The hector_worldmodel stack (http://wiki.ros.org/hector_worldmodel) is designed in the robot operation system (ROS) to collect and integrate semantic attributes of elements in the world model. This package subscribes to messages about radioactive hotspots and then fuses all gathered information together into a single world model.
Maps and fusion
In a rescue situation, exploration is often required to collect different data and to build related maps. As mentioned in Section 4.2.1 (Detectable area), the robot provides the obstacle and radiation covering maps. The unit map fusion is designed based on the grid_map package of the ROS libraries [54]. This package is a multi-layer map that stores radiation maps, elevation maps, and more. A simultaneous localization and map (SLAM) method provides an occupancy grid map (obstacle map) that is directly stored as the main layer. The second layer is the radiation covering map, which has the same resolution as the main map. It also shows how much of the environment is being covered in the search for radioactive hotspots.
SLAM
This unit is embedded in the SLAM unit and provides laser-based 2D SLAM without using odometry; therefore, the system works purely based on the scan-matching method. Scan matching is a process of comparing consecutive scans to each other or to an existing map to determine a robot’s position (http://wiki.ros.org/hector_slam) [55]. The SLAM unit produces the obstacle maps as an occupancy grid map, and it makes the main layer of the grid_map package. In addition, the positions of radioactive sources are stored in the semantic world model based on the global position of the robot; the robot’s position is given by the SLAM unit. Therefore, SLAM is directly linked to the obstacle map and hotspots localization.
Frontier unit
The frontier algorithm produces points on the boundary between free cells and unexplored areas. It aims to extend the map into new territories by choosing one of these points [21]. The explorations presented in the literature exploited a single map (e.g., occupancy grid map) to create frontier points, whereas our exploration methods need to consider one additional map, as well. Now, the question is how maps have to be considered for the production of frontier points? To answer this question, we fuse the maps together to build a minimum map. The minimum map is the common area between known open spaces of the obstacle and radiation covering maps. Each cell of the minimum map has to be recognized in both maps and must be placed on the free cell of the obstacle map (Figure 4). In addition, we add occupied cells distinguished by the obstacle map to the minimum map; this avoids producing frontier points in inaccessible regions. The minimum map is built in map fusion as the third layer in alignment with the other maps. The frontier unit receives the minimum map as an input and then produces points based on it.
For the behaviour-based approach presented in Section 4.1, the minimum map is equal to only the obstacle map because the radiation covering map will extend when the defined rule for the gamma camera is satisfied.
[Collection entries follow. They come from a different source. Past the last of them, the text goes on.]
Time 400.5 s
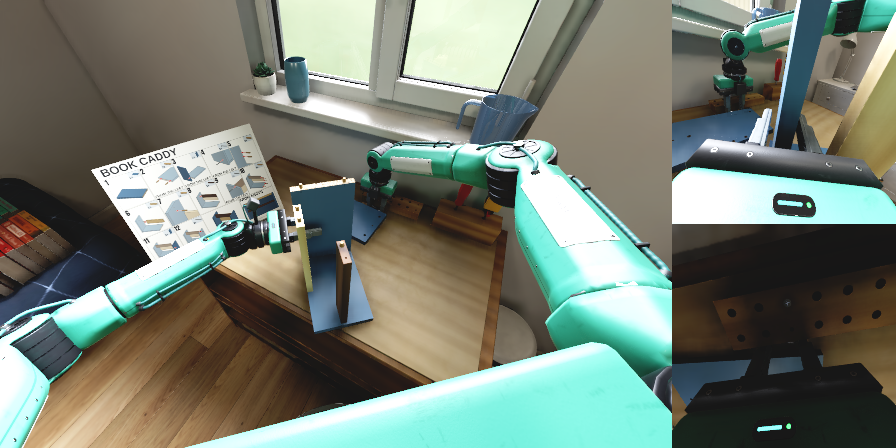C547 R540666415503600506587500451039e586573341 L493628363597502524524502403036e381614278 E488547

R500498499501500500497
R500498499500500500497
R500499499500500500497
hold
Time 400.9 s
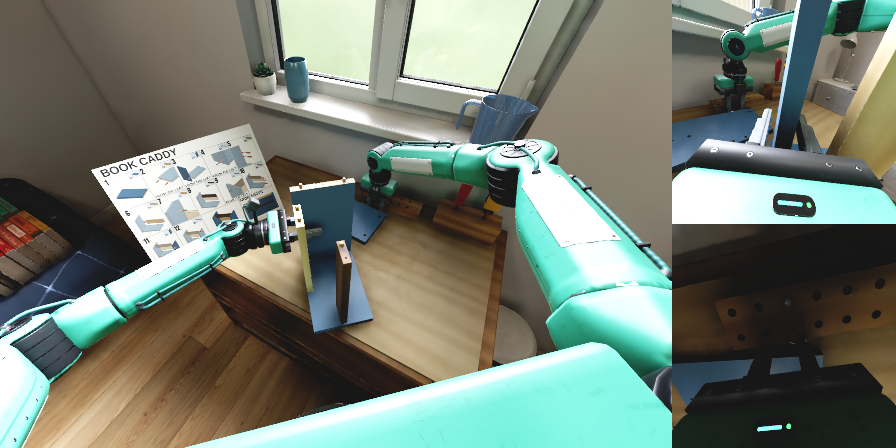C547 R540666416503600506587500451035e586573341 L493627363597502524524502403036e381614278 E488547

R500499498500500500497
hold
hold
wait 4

The rule is that if less than k % of the detector coverage area is already covered, the gamma camera will be activated. Thus, we may have some gaps (or holes) in the radiation covering map where the robot never encountered the required condition to start the process of enabling the gamma camera. Some frontier points will constantly appear on the borders of these holes. These frontier points will cause the robot to get stuck. Thus, we consider the minimum map as the obstacle map for the behaviour-based approach.
Navigation
The move base unit applied the move_base (http://wiki.ros.org/move_base) package that was developed in ROS to help a robot navigate from its current location to a target point. This package consists of several parts to direct a robot to a destination with a mobile base. The main part is a path planner to produce required trajectories and velocities for robot navigation. The path planner employs both global and local navigation methods to complete a path to the goal. The global path planner finds the minimum cost plan using Dijkstra’s algorithm. The local path planner determines linear and angular velocities based on the Trajectory Rollout [56] and Dynamic Window approaches [57] on a plane. The global and local planners compute costs of traversing based on cost maps (The cost map maintains and updates information about obstacles on an occupancy grid map in order to specify areas about where the robot should not go. (wiki.ros.org/costmap_2d)) and then determines the optimal velocities for look-ahead steps.
Exploration unit
The core of this unit is to apply one of the exploration approaches which were presented in Section 4. This unit mainly chooses next point for exploration.
Aseba_ROS_bridge and ARGoS_ROS_bridge
These units are middle systems designed in ROS to connect units and low-level hardware. They are also designed to convert raw data from sensors to defined ROS formats or to enable actuators according to high-level ROS commands. In addition, low-level obstacle avoidance with the ability to detect nearby objects and avoid collisions is embedded inside these packages, helping the robot react quickly to environmental changes. This prevents the robots from being damaged if other units (e.g., move base) do not work properly.

6. Implementation

6.1. Robotic Platform

As illustrated in Figure 5, a miniature and modular robot called marXbot is used for our experiments [58]. It consists of five independent modules; from bottom to top, they are as follows: a base module for mobility of the robot, a gripper for manipulating the objects (but we do not use this module for our experiments), the range and bearing system for discovering the relative position of other surrounding robots, the main board and front camera, and a distance scanner module to do SLAM.

6.2. Simulator

ARGoS is used to model and simulate large-scale swarms of mobile robots. It was initially developed under the EU-funded Swarmanoid project (www.swarmanoid.org.) that aimed to study coordination between different kinds of robots. One of these three robots was the marXbot. With ARGoS, we simulate our exploration experiments using the marXbot [59]. We have chosen ARGoS for performing our experiments, because ARGoS was developed based on the marXbot to run robotic experiments; in addition, it is fast and customizable.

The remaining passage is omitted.